I'm having trouble with one of the exercises in Hoffman and Kunze's Linear Algebra (Section 6.4, Exercise 5):
Let $V$ be an $n$-dimensional vector space and let $T$ be a linear operator on $V$. Suppose that there exists some positive integer $k$ so that $T^k=0$. Prove that $T^n=0$.
My initial thought was that the minimal polynomial of $T$ must divide $x^k$, hence must be of the form $x^m$ for some $m\leq k$. Now, since the minimal polynomial and the characteristic polynomial of $T$ share the same roots, the only scalar roots of the characteristic polynomial must be $0$. It follows that the characteristic polynomial of $T$ must be $x^n$. Hence by Cayley-Hamilton, we must have $T^n=0$.

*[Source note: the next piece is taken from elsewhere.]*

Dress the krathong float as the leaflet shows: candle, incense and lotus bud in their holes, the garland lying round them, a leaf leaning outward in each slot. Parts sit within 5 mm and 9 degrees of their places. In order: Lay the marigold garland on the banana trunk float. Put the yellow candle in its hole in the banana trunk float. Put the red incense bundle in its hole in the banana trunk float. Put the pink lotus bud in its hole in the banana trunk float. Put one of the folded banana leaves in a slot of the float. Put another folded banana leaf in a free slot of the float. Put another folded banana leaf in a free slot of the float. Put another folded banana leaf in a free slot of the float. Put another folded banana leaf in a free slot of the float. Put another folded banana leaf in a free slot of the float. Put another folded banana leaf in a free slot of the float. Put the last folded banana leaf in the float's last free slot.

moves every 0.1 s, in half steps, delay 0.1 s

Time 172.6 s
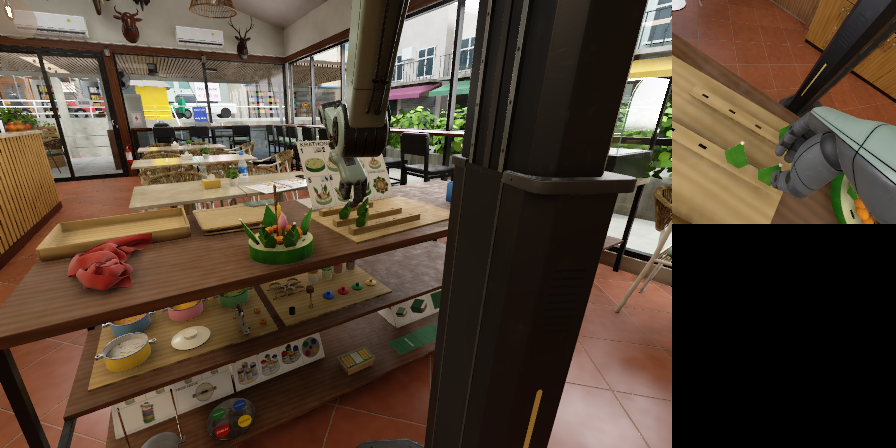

However, the above argument assumes that $V$ is defined over an algebraically closed field. Indeed, the characteristic polynomial of $T$ might be of the form $x^m p(x)$ for some irreducible polynomial $p$. Although one could fix this argument by considering the algebraic closure of the field which $V$ is defined over, I don't think that this is the intended solution, since algebraic closure is mentioned nowhere in the book.
Is there any solution which gets around using the fact that every field has an algebraic closure? If so, I would appreciate a hint nudging me in the right direction. Or perhaps is the question implicitly assuming that $V$ is defined over $\mathbb{R}$? (Hoffman and Kunze mention that $\mathbb{C}$ is algebraically closed.)
Thanks for the help!